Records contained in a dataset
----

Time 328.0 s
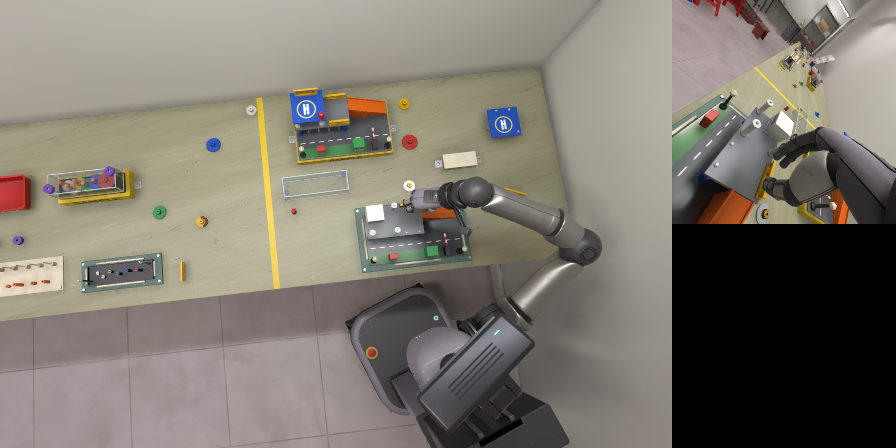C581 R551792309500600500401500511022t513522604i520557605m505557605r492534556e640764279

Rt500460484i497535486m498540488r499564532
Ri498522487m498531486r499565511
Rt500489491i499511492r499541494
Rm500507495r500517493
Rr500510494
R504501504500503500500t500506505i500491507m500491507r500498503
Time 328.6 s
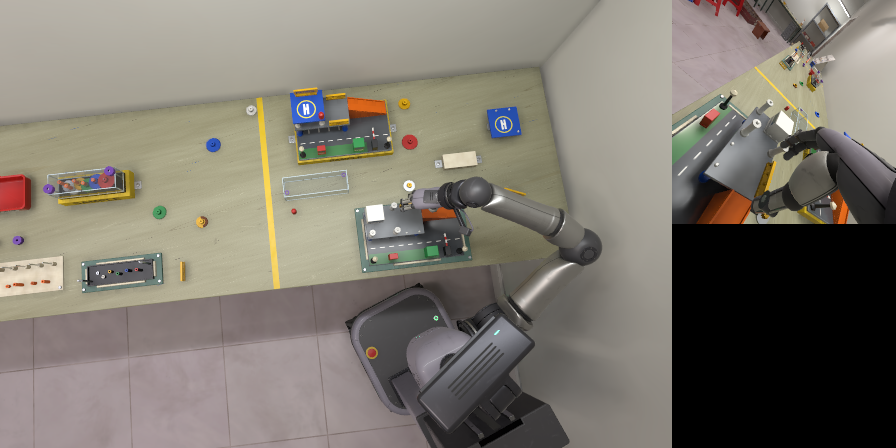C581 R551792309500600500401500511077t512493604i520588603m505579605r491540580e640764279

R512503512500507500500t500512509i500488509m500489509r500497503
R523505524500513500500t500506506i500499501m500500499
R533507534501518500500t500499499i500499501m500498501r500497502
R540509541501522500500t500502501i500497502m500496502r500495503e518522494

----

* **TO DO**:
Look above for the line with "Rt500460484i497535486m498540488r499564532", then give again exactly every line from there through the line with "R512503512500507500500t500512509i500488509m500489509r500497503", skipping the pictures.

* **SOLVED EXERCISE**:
Rt500460484i497535486m498540488r499564532
Ri498522487m498531486r499565511
Rt500489491i499511492r499541494
Rm500507495r500517493
Rr500510494
R504501504500503500500t500506505i500491507m500491507r500498503
Time 328.6 s
C581 R551792309500600500401500511077t512493604i520588603m505579605r491540580e640764279

R512503512500507500500t500512509i500488509m500489509r500497503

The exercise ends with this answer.